Três mãos na extremidade de três fatos, três gravatas e três sorrisos de circunstância a agarrar a Taça do Mundo. Aqui abaixo, outra versão do mesmo momento acrescenta a expressão imperdível de Joseph Blatter. O presidente da FIFA entre o representante do Qatar e o da Rússia, a dividirem a taça que simboliza o Campeonato do Mundo, o retrato para a posteridade do dia em que a FIFA foi longe de mais. Há muito por trás desta foto e não é bonito.



A FIFA foi longe geograficamente, para territórios novos no mapa do Campeonato do Mundo do futebol, essa era a narrativa simpática que se vendia por aquela altura. Mas sobretudo longe na ganância, na sua lógica enraizada e sistémica de tráfico de influências e, assume-se agora, corrupção. Fez cinco anos a 2 de dezembro que a FIFA atribuiu a organização do Mundial 2018 à Rússia e de 2022 ao Qatar.

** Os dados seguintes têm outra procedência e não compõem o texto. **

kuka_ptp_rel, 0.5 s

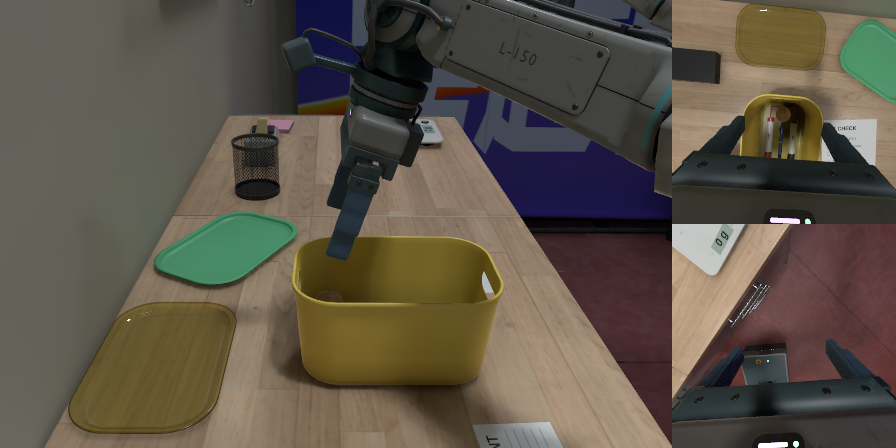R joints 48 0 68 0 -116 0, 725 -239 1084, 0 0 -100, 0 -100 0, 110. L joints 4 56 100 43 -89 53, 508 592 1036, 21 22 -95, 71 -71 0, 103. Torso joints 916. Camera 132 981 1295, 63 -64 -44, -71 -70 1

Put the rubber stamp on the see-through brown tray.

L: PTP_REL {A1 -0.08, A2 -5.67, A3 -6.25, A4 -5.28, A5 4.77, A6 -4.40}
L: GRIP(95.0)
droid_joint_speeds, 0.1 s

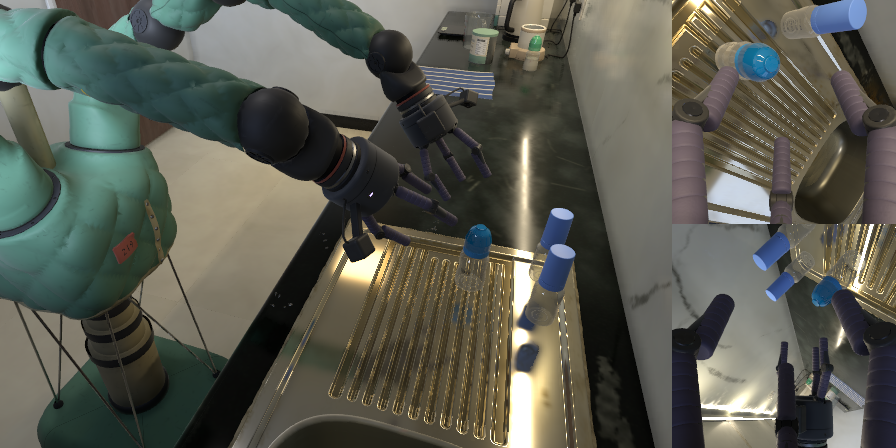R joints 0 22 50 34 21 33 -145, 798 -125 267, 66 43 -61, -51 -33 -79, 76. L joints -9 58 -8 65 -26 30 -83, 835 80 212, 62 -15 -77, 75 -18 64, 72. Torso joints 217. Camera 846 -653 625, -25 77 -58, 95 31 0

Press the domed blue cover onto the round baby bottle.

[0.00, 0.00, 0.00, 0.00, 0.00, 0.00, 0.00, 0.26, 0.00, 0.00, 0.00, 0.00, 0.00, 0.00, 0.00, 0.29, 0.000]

Recuando àqueles dias, Zurique era o centro do mundo. Jogava-se muito, naquela que era já de si uma ocasião sui generis. A FIFA decidiu abandonar a lógica de rotação de continentes, impondo apenas restrições aos dois últimos organizadores, e decidir sobre dois Mundiais de uma vez. Quase todas as potências mundiais quiseram entrar na corrida, num processo que começou por ser para ambos os Mundiais mas, a certa altura, se dividiu: 2018 seria para a Europa, 2022 para o resto do mundo.

Basta recordar imagens de quem saía dos automóveis que paravam à entrada da sede da FIFA ou quem circulava pelos corredores naquele dia 2 de dezembro de 2010 para ter uma ideia do que estava em jogo. Os Estados Unidos tinham, entre outros, Bill Clinton.

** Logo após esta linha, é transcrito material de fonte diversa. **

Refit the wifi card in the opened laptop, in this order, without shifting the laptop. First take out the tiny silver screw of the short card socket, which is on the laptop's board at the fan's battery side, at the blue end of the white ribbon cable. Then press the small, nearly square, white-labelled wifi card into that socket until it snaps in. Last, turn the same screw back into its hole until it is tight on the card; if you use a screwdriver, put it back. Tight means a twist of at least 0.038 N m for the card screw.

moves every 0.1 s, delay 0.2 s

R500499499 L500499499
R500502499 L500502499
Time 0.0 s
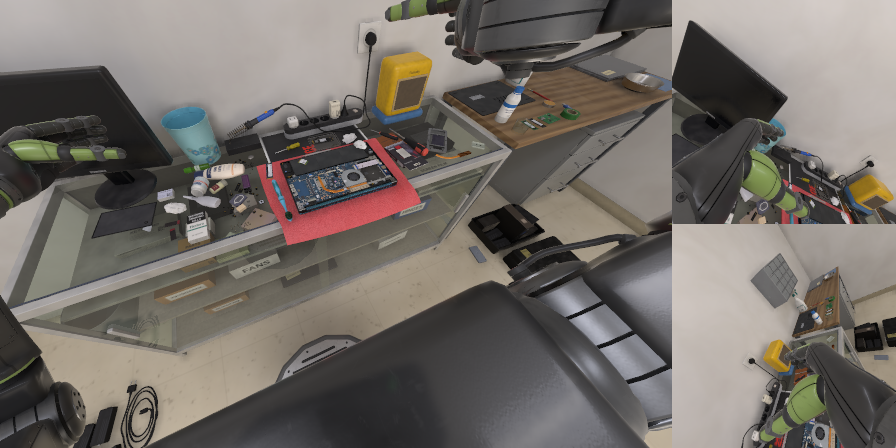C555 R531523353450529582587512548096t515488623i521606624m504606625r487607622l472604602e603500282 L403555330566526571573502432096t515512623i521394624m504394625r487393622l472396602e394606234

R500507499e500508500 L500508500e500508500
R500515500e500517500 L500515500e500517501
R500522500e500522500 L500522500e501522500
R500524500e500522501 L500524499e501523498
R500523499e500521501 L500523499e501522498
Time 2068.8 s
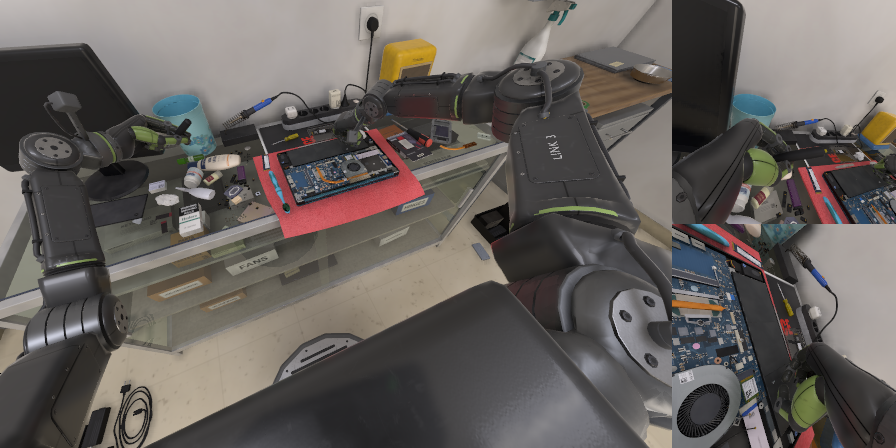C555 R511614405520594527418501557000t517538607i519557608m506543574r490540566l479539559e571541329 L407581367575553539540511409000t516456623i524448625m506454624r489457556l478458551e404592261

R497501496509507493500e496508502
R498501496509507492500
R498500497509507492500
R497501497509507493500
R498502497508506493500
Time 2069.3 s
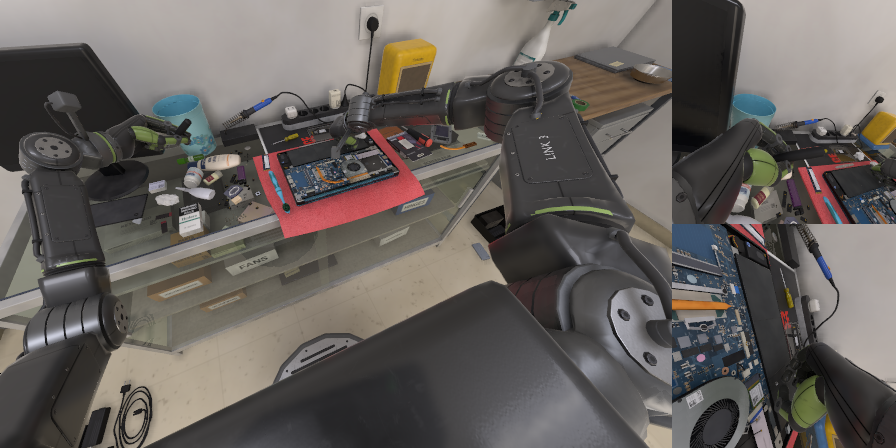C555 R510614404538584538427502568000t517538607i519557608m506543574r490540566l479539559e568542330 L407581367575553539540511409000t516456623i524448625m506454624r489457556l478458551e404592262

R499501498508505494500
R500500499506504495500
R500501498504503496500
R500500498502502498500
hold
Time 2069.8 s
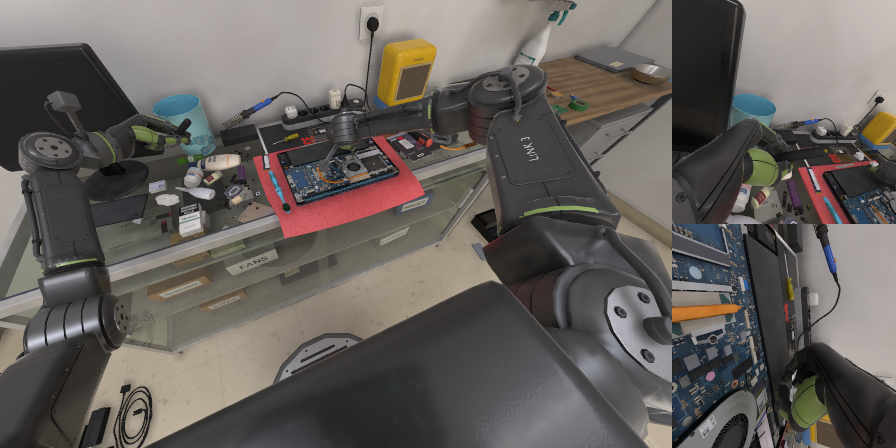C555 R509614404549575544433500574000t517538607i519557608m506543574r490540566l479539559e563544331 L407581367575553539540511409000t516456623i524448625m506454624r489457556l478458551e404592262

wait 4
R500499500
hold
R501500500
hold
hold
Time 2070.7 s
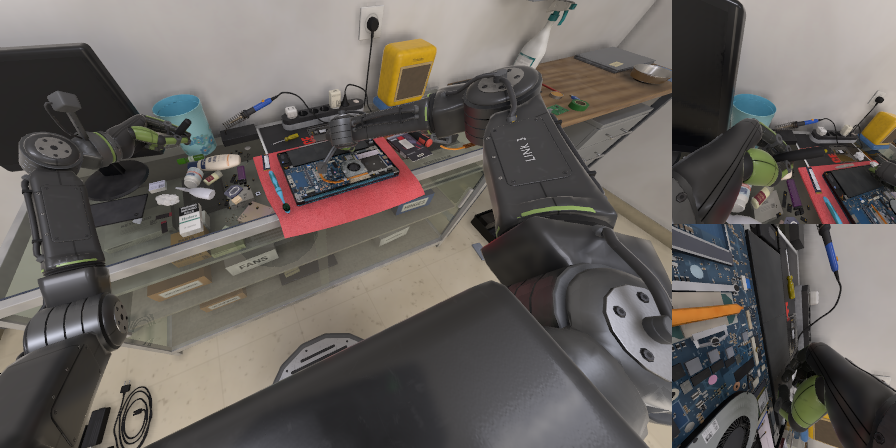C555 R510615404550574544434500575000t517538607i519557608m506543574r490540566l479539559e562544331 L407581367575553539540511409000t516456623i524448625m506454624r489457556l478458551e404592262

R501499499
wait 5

Em representação da Inglaterra, o príncipe William, David Cameron e David Beckham.



Aqui, ainda, Jerome Valcke a receber José Sócrates e Jose Luis Zapatero, primeiro-ministros de Portugal e Espanha, em nome da candidatura ibérica.



E também recordar quem não estava. Por exemplo Vladimir Putin. O presidente russo decidiu não ir a Zurique, a explicação oficial foi que não queria «pressionar a FIFA».

Ou quem estava por trás. Foram 11 as candidaturas iniciais, ficaram nove a e corrida foi intensa desde cedo, com cada candidatura a reunir apoios e a chamar a si pesos pesados. O Qatar, recorde-se, teve como embaixadores Pep Guardiola ou Zinedine Zidane.

Dinheiro, muito dinheiro a correr, muitas forças poderosas em choque e, desde cedo, suspeitas. Nos dias que antecederam a decisão vários meios de comunicação britânicos deram conta de suspeitas de venda de votos por parte de membros do Comité Executivo da FIFA, órgão responsável pela decisão, a própria candidatura ibérica esteve sob investigação por causa de um alegado pacto de troca de votos com o Qatar.

Chegou 2 de dezembro e, ao fim de várias rondas de votações, o anúncio. Os vencedores eram Rússia e Qatar. A eleição do Mundial 2018 teve duas voltas e a Inglaterra nem passou da primeira. Para 2022 foram precisas quatro rondas de votação, até à vitória final do Qatar ( veja aqui como foi a votação).

À perplexidade pelas escolhas seguiram-se os indícios ensurdecedores de que havia muito mais por trás daquela foto e que desta vez o ruído não ia morrer, no meio também de uma luta de poder dentro da própria FIFA. 

As suspeitas de compra de votos ganharam corpo, sustentadas em denúncias e acusações mais ou menos anónimas. A FIFA tentou passar a ideia de que estava a fazer algo.  Em 2012 anunciou a criação de uma Comissão de Ética e encarregou-a de investigar os processos de 2018 e 2022. Pelo meio avançou com algumas suspensões e afastamentos. Depois, quis fazer-nos crer que a investigação não tinha encontrado nada de muito grave. Isto enquanto o homem que a conduziu, o norte-americano Michael Garcia, se afastava do processo.

A mudança nunca viria de dentro. Mas alguma coisa está a acontecer. Isso ficou claro quando, em maio de 2015, a polícia suíça invadiu o hotel onde estavam os membros do Comité Executivo que iriam eleger daí por dois dias o novo presidente da FIFA, com vitória anunciada para Joseph Blatter. Por trás está uma investigação sedeada nos Estados Unidos, focada em suspeitas de corrupção centradas em dirigentes e negócios no continente americano. Mas há igualmente uma investigação da justiça suíça a decorrer e as suspeitas já fizeram cair Blatter e arrastaram Michel Platini.